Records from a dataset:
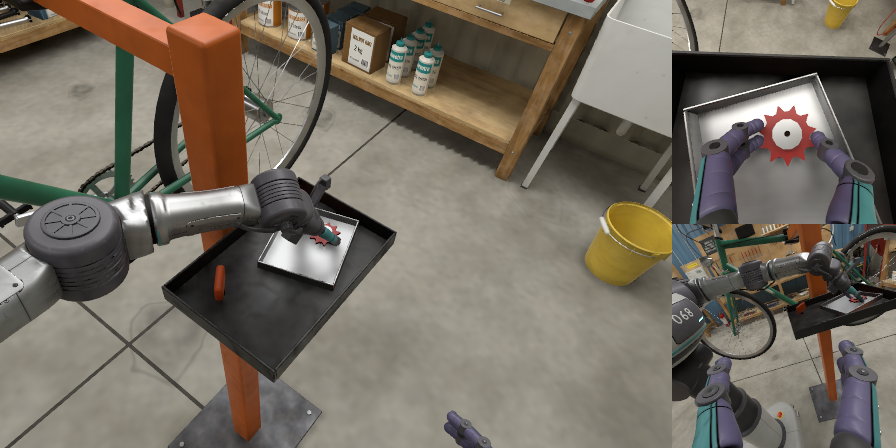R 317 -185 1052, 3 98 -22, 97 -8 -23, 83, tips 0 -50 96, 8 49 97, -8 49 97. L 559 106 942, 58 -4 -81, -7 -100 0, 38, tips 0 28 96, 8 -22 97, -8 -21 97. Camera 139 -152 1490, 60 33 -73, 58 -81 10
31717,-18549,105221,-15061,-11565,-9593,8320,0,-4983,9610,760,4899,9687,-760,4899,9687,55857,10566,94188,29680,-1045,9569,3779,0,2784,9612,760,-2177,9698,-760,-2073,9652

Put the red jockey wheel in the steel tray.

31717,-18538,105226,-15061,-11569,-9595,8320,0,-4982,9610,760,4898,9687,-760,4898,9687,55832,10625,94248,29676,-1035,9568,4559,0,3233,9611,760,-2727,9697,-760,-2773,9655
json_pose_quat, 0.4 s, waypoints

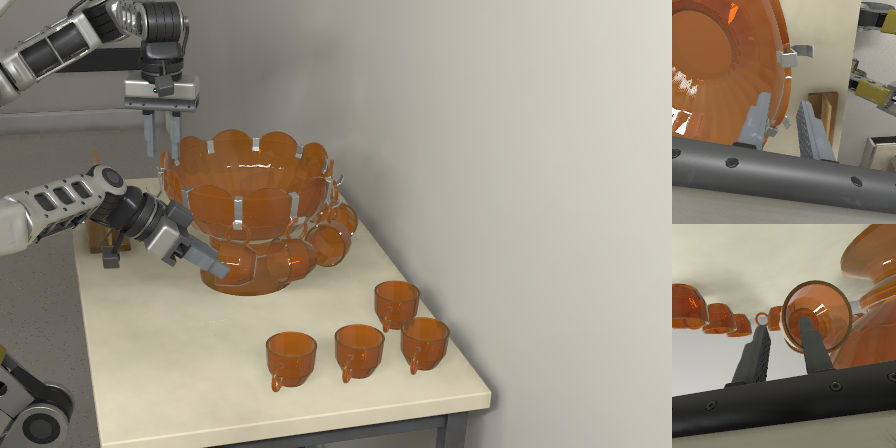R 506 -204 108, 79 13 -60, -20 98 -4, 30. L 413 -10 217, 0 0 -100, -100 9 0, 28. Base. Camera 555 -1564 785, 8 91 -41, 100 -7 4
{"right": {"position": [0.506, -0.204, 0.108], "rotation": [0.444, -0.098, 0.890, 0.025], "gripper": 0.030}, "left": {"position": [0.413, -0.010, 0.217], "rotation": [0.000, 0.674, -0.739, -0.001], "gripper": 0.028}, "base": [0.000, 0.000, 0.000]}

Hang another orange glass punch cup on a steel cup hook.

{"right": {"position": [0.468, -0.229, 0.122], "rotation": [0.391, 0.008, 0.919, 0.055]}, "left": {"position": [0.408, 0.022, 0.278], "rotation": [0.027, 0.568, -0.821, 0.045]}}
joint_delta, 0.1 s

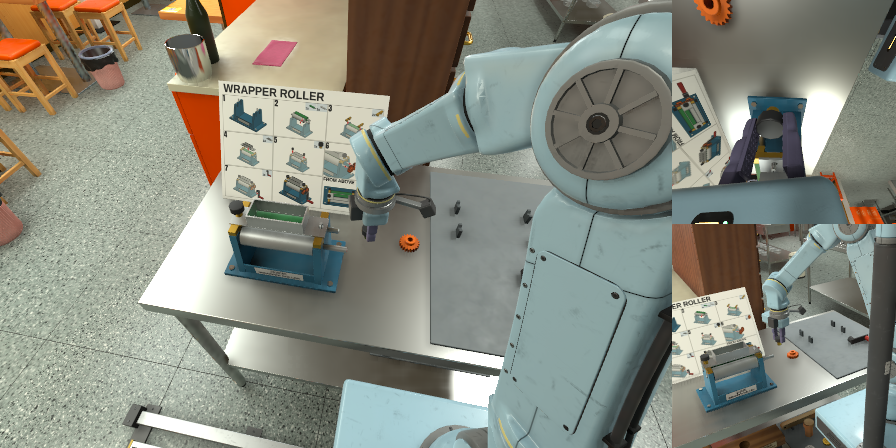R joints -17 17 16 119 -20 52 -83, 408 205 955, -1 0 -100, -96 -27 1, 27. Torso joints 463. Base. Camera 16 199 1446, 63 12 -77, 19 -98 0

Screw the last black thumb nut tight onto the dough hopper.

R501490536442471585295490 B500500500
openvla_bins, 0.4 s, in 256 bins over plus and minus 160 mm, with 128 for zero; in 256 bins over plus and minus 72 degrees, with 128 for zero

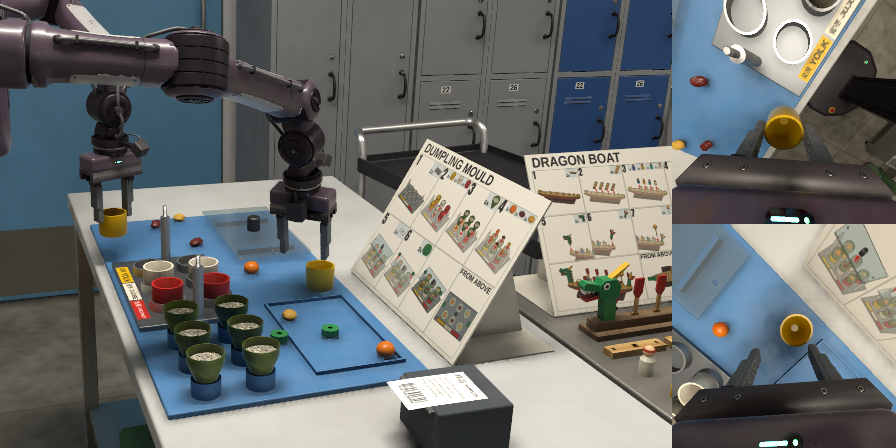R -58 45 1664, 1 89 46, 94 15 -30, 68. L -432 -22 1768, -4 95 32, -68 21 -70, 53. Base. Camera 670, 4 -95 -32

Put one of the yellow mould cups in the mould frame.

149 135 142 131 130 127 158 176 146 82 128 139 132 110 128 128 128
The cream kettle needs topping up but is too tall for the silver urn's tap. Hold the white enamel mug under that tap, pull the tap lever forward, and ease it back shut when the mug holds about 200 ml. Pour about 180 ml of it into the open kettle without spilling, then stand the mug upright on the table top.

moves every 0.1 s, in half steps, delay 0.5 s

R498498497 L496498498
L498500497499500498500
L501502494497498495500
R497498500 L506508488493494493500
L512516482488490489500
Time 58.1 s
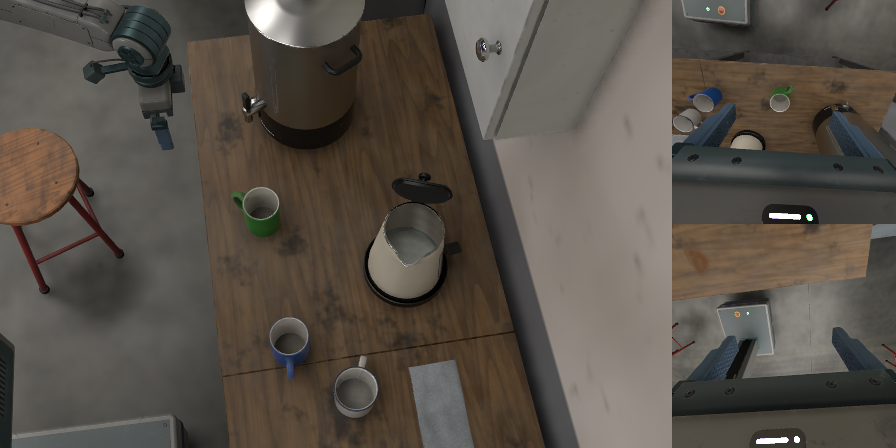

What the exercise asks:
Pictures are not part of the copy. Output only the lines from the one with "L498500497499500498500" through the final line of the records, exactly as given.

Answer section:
L498500497499500498500
L501502494497498495500
R497498500 L506508488493494493500
L512516482488490489500
Time 58.1 s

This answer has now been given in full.